NINÉFÉCHA / D'un hôpital de Niveau 1 à un poste de santé : Incursion au cœur d’un crime social.


Pour atteindre le village de Ninéfécha depuis Kédougou, chef-lieu de la région du même nom, il faut compter une heure de piste. Là, au beau milieu de la région, coincé entre les montagnes, se trouve Ninéfécha. Au centre du village, se trouve comme un nid d’oiseau au cœur d’une montagne, un hôpital, une école, un internat (et des champs de maraîchage). Le tout a été financé à hauteur de 600 millions de francs cfa (914 000 euros) en 2000 par le Conseil Général des Hauts-de-Seine, et a été réalisé deux ans plus tard sous la houlette de la fondation humanitaire de l’ex-Première dame sénégalaise Viviane Wade. Il sera inauguré le 06 Novembre 2006 par le Président Wade et M. Charles Pasqua, Président du conseil Général des Hauts de Seine qui en avait fait Don à la Fondation Agir pour l’Education et la Santé, de l’Ex-première dame.
L’hôpital de niveau 1 de Ninéfécha, établissement de santé privé à but non lucratif, doit alors couvrir un bassin de population de 30 000 personnes, comprenant, outre Ninéfécha, les trois villes de la région : Kédougou, Salémata et Saraya. Mais dès sa mise en service il recevait  aussi des patients venus de la sous-région et même de l’intérieur du pays.  Les soins qui y sont prodigués doivent  aussi faire baisser le taux de mortalité infantile et éviter le transfert systématique des malades les plus graves vers l’hôpital de Tambacounda, à 270 kilomètres vers la côte ouest.
Les nouveaux partenaires n’ont pas lésiné sur les moyens : l’hôpital de Ninéfécha dispose, dans deux bâtiments, d’une maternité, d’un bloc de chirurgie, d’une salle de radiographie et d’échographie, d’un laboratoire médical, de bureaux de consultation en médecine générale et gynécologie-obstétrique, et d’un 4X4-ambulance. Après la victoire de Macky Sall sur Abdoulaye Wade à l’élection présidentielle de mars 2012, Viviane Wade avait fait savoir que sa fondation,  ne paierait plus le personnel en charge de la restauration des élèves, de la surveillance des bâtiments et du nettoyage et en avait fait Don au Ministère de la Santé. La gestion de l’Hôpital de  Ninéfécha, a été transmise à la ministre sénégalaise de la santé,  Eva Marie Coll Seck. Celle-ci aurait donné instruction à ses conseillers de trouver des solutions pour assurer la pérennité des soins.
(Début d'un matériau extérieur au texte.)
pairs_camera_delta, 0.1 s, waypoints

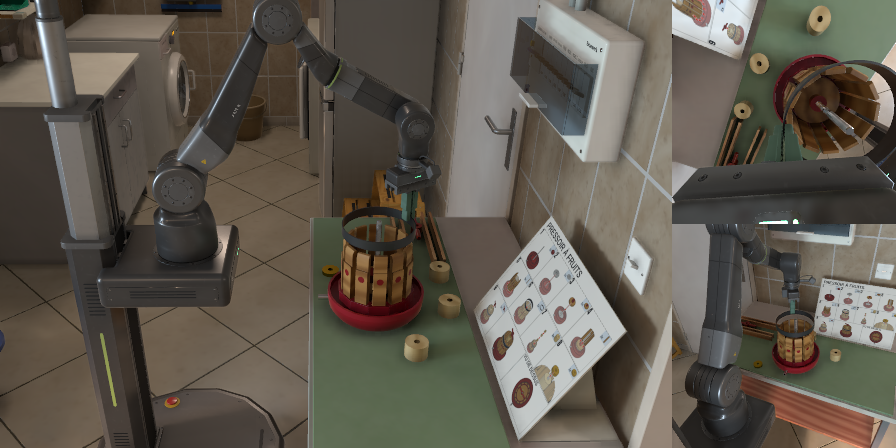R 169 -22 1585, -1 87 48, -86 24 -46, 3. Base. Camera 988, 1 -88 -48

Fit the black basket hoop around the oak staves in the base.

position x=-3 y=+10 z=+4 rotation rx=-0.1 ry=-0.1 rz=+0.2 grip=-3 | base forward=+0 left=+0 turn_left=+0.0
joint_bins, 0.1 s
Devenu poste de Santé en 2014, Il n’y a pas âme qui vive dans la structure sanitaire. Aux salutations, répondent les crissements de feuilles mortes malmenées par le vent capricieux qui souffle sur l’allée principale de l’hôpital. Un son sinistre qui, au lieu de donner un semblant de vie, accentue davantage la vacuité des lieux.  À ce vide s’ajoute un état de délabrement avancé.
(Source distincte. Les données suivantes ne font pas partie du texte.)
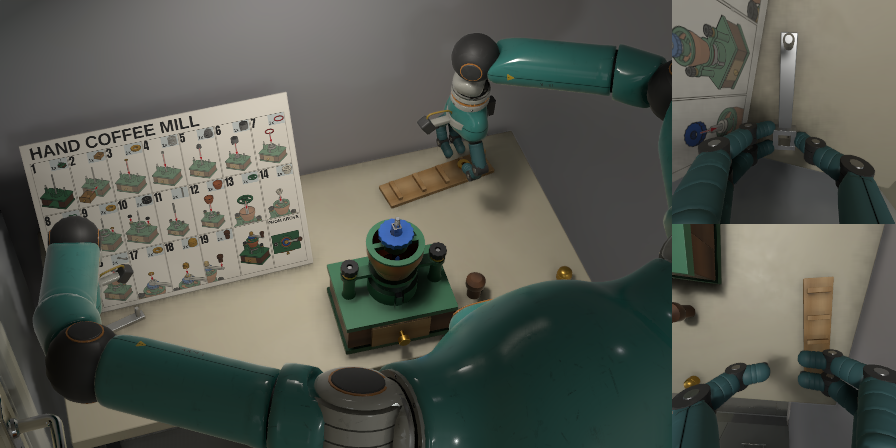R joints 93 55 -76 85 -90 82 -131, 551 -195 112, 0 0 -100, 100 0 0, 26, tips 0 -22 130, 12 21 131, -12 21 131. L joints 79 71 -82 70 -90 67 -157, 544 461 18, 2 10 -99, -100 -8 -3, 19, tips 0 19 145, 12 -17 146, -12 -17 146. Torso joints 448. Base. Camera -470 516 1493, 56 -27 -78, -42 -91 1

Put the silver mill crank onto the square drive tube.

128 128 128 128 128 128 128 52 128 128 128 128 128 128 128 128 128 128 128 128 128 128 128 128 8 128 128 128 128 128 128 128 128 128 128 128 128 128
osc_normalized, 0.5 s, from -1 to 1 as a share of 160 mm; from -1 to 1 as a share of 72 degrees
Une mort qui n’épargne aucune unité de l’établissement. Si de l’extérieur, les bâtisses ont encore fière allure, l’état des espaces verts jonchés de feuilles mortes et de débris de toutes sortes donne un aperçu de ce que doit être l’intérieur. Ce qui était jadis la salle de radiologie a des allures de dépotoir.
Sous une épaisse couche de poussière, des cartons contenant des dossiers, ainsi que des restes de médicaments sont éparpillés çà et là à travers la pièce. Ils sont empilés par terre, sur des étagères branlantes, et même sur une chaise roulante.
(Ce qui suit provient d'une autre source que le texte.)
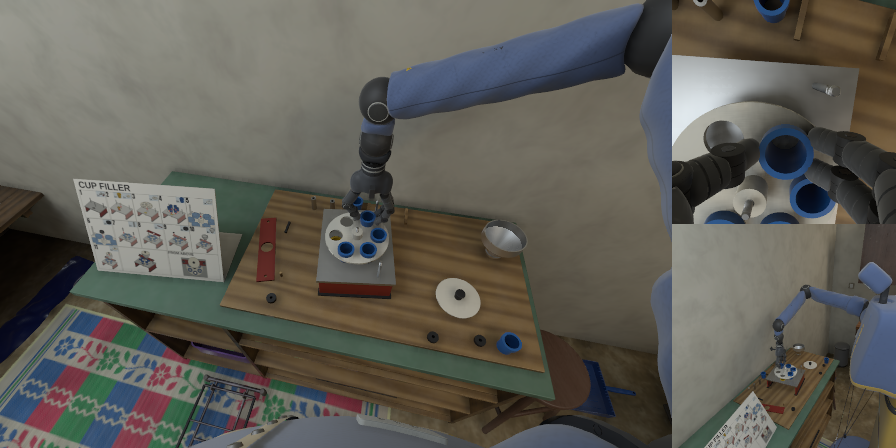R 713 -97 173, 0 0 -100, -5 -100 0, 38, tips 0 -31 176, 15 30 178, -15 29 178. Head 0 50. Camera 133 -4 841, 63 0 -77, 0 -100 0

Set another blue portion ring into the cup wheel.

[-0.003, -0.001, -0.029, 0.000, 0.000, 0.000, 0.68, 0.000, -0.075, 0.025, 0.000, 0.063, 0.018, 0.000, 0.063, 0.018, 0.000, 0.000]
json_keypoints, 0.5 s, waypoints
Dans quelques pièces, la peinture se détache en lambeaux, sous l’effet de l’humidité. L’unité néo-natale n’est pas mieux lotie, même si tout le matériel est encore en place. Cela donne un aperçu sur ce qu’était cette unité, à l’époque où l’hôpital marchait. Malgré la poussière et la moisissure visibles partout, ainsi que les toiles d’araignée, l’espace garde encore une certaine netteté. Sur une petite table, juste à l’entrée, le matériel nécessaire pour un accouchement est posé sur un petit plateau en nickel piqueté de taches de rouille. La table d’accouchement est entourée d’un petit paravent dont les tissus en lin, comme par miracle, gardent encore une certaine blancheur. Une odeur d’humidité flotte dans l’air chargé de poussière. Plus on avance dans un couloir sombre, plus elle s’accentue. Elle émane de la salle d’opération.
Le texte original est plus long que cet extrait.